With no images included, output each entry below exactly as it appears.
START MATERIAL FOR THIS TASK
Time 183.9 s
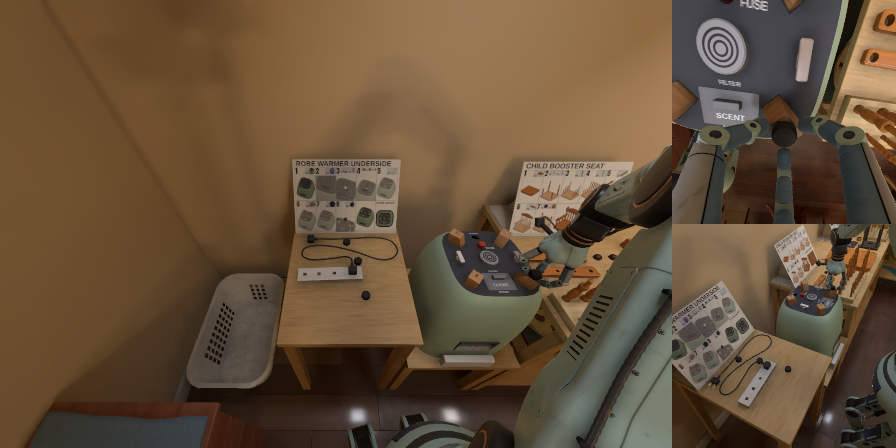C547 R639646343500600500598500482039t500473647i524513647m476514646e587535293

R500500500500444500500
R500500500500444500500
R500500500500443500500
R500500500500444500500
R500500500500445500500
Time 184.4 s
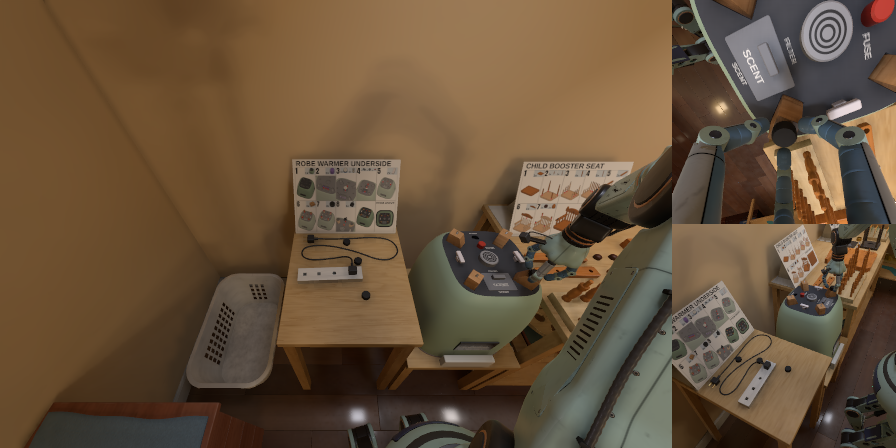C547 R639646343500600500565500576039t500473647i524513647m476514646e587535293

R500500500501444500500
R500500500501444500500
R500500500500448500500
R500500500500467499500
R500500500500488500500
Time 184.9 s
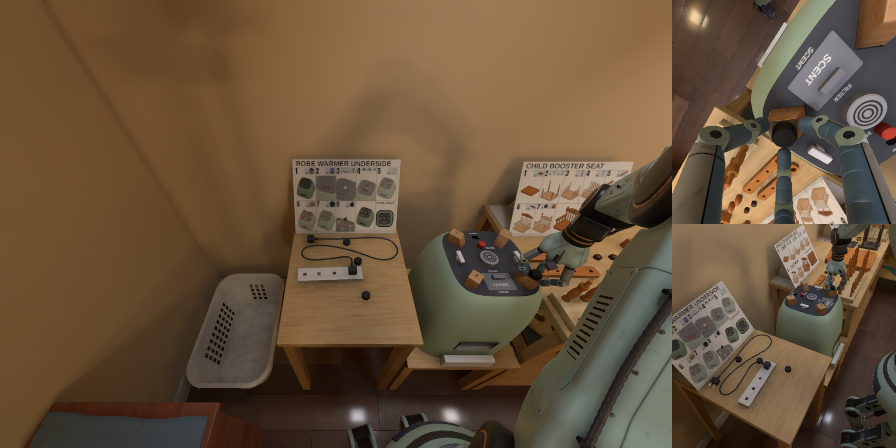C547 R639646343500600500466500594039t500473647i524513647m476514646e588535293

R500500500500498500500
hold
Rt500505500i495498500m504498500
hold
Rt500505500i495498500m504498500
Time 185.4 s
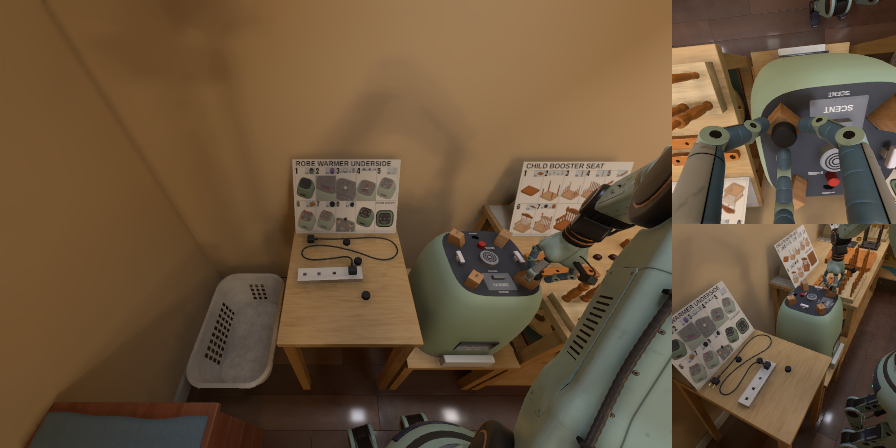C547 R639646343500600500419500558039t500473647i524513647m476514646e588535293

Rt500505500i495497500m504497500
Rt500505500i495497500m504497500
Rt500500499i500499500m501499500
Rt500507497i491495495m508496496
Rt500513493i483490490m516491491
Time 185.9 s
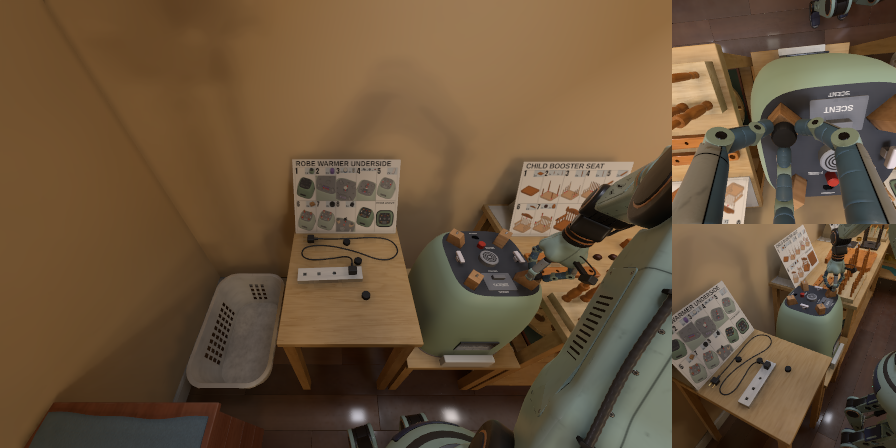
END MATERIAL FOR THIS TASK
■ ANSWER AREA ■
Time 183.9 s
C547 R639646343500600500598500482039t500473647i524513647m476514646e587535293

R500500500500444500500
R500500500500444500500
R500500500500443500500
R500500500500444500500
R500500500500445500500
Time 184.4 s
C547 R639646343500600500565500576039t500473647i524513647m476514646e587535293

R500500500501444500500
R500500500501444500500
R500500500500448500500
R500500500500467499500
R500500500500488500500
Time 184.9 s
C547 R639646343500600500466500594039t500473647i524513647m476514646e588535293

R500500500500498500500
hold
Rt500505500i495498500m504498500
hold
Rt500505500i495498500m504498500
Time 185.4 s
C547 R639646343500600500419500558039t500473647i524513647m476514646e588535293

Rt500505500i495497500m504497500
Rt500505500i495497500m504497500
Rt500500499i500499500m501499500
Rt500507497i491495495m508496496
Rt500513493i483490490m516491491
Time 185.9 s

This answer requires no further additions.